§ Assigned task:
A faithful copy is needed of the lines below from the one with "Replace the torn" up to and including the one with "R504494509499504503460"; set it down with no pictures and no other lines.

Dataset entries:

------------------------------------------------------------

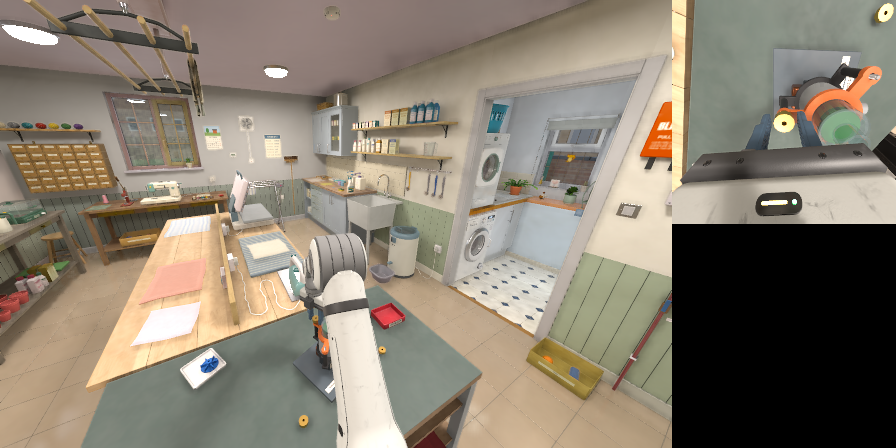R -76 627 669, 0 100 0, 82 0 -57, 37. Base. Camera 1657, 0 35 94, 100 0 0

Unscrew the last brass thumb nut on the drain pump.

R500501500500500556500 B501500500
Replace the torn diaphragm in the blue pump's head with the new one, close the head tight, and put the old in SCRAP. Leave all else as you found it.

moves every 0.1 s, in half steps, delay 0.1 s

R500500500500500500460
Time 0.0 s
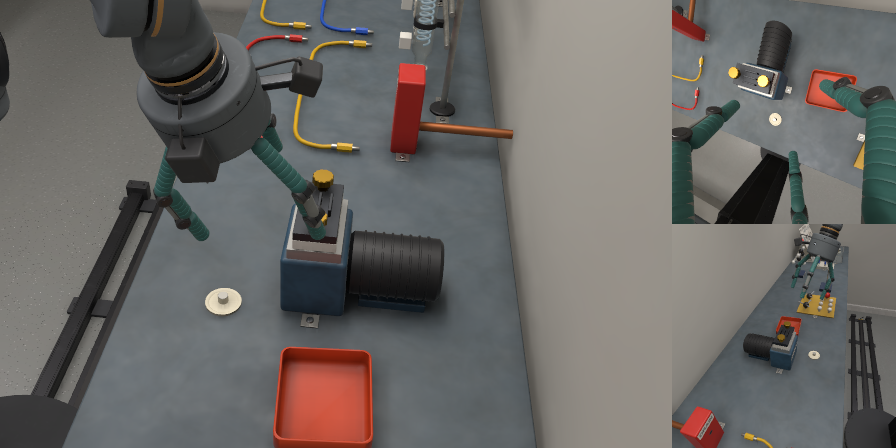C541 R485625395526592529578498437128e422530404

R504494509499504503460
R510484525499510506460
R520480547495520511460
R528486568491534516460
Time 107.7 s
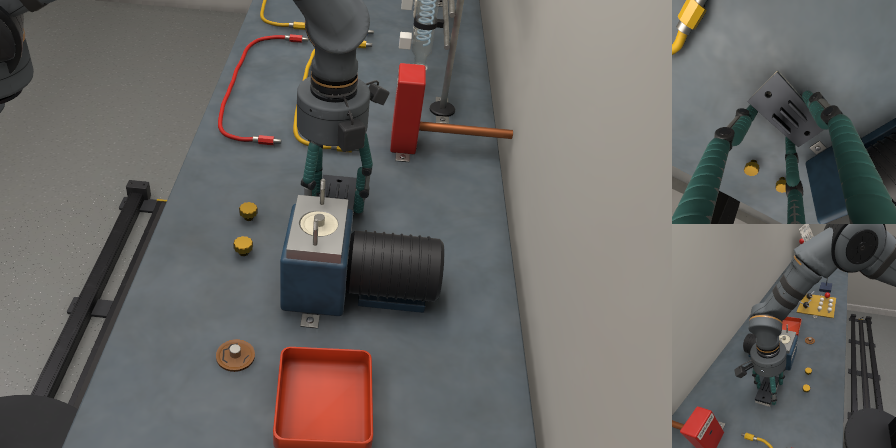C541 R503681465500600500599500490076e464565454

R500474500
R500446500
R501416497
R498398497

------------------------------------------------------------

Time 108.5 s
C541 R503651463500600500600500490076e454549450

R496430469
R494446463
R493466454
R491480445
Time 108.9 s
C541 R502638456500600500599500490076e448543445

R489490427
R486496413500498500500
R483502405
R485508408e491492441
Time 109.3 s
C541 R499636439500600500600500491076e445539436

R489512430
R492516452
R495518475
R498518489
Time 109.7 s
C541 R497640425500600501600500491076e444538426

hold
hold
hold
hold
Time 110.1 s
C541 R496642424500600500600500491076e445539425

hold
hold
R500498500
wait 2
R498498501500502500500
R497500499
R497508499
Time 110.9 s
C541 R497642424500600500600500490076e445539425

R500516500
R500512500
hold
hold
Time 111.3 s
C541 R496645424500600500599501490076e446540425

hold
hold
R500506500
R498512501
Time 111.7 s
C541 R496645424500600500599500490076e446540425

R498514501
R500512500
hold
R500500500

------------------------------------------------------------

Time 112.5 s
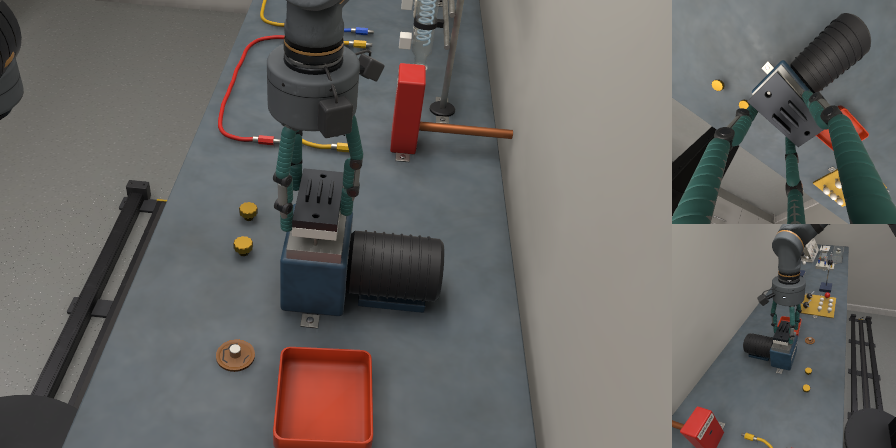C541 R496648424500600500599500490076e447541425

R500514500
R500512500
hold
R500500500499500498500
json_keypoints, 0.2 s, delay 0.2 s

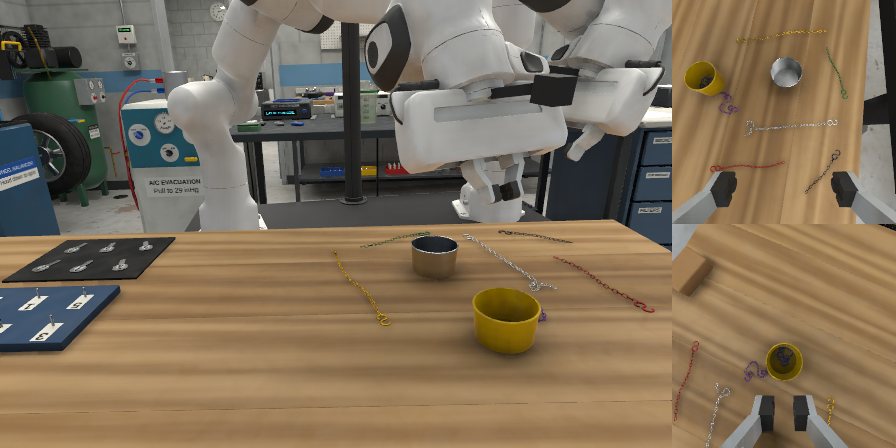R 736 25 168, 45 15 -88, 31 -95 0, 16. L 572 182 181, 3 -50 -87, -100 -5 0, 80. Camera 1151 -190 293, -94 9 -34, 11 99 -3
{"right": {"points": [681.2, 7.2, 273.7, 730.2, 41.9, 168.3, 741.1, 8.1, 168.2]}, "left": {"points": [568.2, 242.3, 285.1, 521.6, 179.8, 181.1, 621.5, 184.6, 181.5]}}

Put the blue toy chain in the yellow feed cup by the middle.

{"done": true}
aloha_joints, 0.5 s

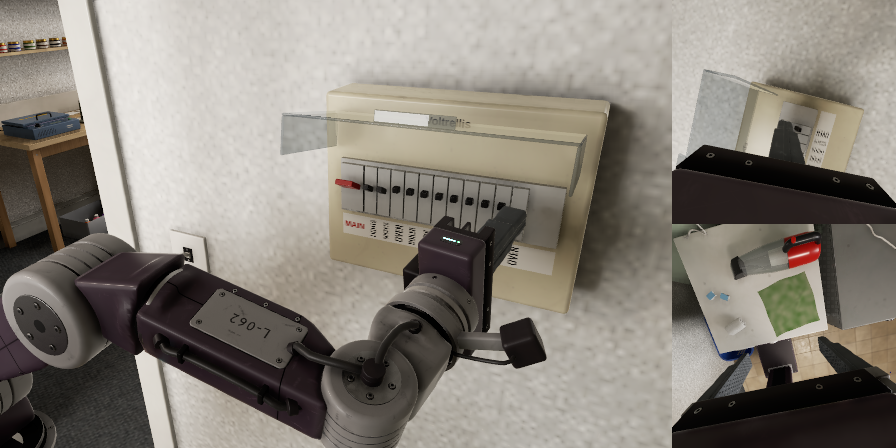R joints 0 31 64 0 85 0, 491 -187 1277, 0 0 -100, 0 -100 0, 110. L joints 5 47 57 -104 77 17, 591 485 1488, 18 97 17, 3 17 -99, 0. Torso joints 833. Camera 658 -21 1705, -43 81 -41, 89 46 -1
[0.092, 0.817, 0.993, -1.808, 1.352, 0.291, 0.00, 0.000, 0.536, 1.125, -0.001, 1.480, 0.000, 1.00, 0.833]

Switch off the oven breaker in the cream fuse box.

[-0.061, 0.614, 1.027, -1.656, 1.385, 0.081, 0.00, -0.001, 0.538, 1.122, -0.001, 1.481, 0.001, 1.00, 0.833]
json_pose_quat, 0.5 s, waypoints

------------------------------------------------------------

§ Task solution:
Replace the torn diaphragm in the blue pump's head with the new one, close the head tight, and put the old in SCRAP. Leave all else as you found it.

moves every 0.1 s, in half steps, delay 0.1 s

R500500500500500500460
Time 0.0 s
C541 R485625395526592529578498437128e422530404

R504494509499504503460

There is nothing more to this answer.